Friday, July 28, 2006

POST #10: Singer's View on Animal Rights

Topic: How does Singer define ethics and how does he apply this definition to the area of animal rights? Make sure to discuss key ideas such as utilitarianism, speciesism, etc. Finally, what is Lane’s neuro-ethical argument for animal rights? Does it differ in any way from Singer’s? Explain.

Singer’s View on Animal Rights

Peter Singer is an Australian Humanist and philosopher and the author of book Practical Ethics. He is an expert in the area of practical ethics, and he is famous for approaching the ethical issues in the area from a utilitarian perspective. Besides supporting human rights, Peter Singer is also a strong advocate of animal rights.

Applying his utilitarian views on animals, Singer wrote books such as Animal Liberation with the intention to support the movement of animal liberation. The book Animal Liberation is written entirely for animal rights. The book Practical Ethics is a comprehensive work of Singer’s perspectives on ethics. Since animal rights is one of Singer’s major focus, Singer has included a few chapters on the topic of animal liberation in Practical Ethics.

Singer’s utilitarian ethics regards an action “as right if it produces as much or more of an increase in the happiness of all affected by it than any alternative action, and wrong if it does not” (Practical Ethics, 3). In chapter three of Practical Ethics, Singer discusses the topic of “equality for animals”. Being a utilitarian and advocate of equality, Singer supports the minimization of pain in all beings, including animals.

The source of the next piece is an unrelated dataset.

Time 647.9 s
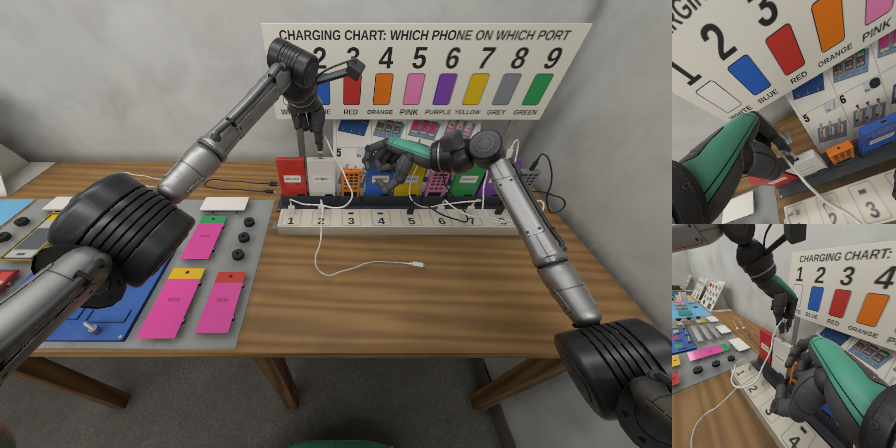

Singer argues that while people commonly reject racism, they accept “speciesism”. In Singer’s view, this general acceptance of such an obvious prejudice is a major setback of the quest for true equality. Just like how racism is defined as the discrimination on the grounds that a person belongs to a certain race, Singer defines speciesism as the discrimination on the grounds that a being belongs to a certain species. Therefore, Singer calls people who discriminate against animals “speciesists”.

Singer believes that the interests of all beings capable of suffering should be worthy of equal consideration. “If a being suffers, there can be no moral justification for refusing to take that suffering into consideration,” comments Singer (Practical Ethics, 57). Singer’s view clearly states that the making or allowing animals’ suffering is simply morally wrong because all beings are equal.

To accentuate his argument that animals are the same as some humans, Singer made a lot of comparisons between animals with infants and severely retarded humans in his book. He argues that “nonhuman animals and infants and severely intellectually disabled humans are in the same category” (Practical Ethics, 60) because they all show equally diminished mental capacity and intelligence in comparison with the majority of normal adult humans.

David Lane is another utilitarian writer who urges people to be vegetarians. He argues that humans are socialized to emphasize with beings of their own species but not with other species, meaning animals. People also do not eat animals that show higher brain functions such as apes and dolphins because they are considered highly evolved species just like humans. However, Lane says the common, less evolved species of animals have central nervous systems, sophisticated receptors, and inter-neuronal communicative powers, and the capacity to feel pain, too.

Lane’s neuro-ethical argument to promote vegetarianism is very similar to Singer’s argument to not take lives of animals. Both Singer and Lane are utilitarian philosophers who support animal rights. Their arguments are both based on the grounds that animals are as likely to feel pain as humans do. Nevertheless, Singer’s argument is still a little more comprehensive in that he incorporates more ethical standpoints than Lane.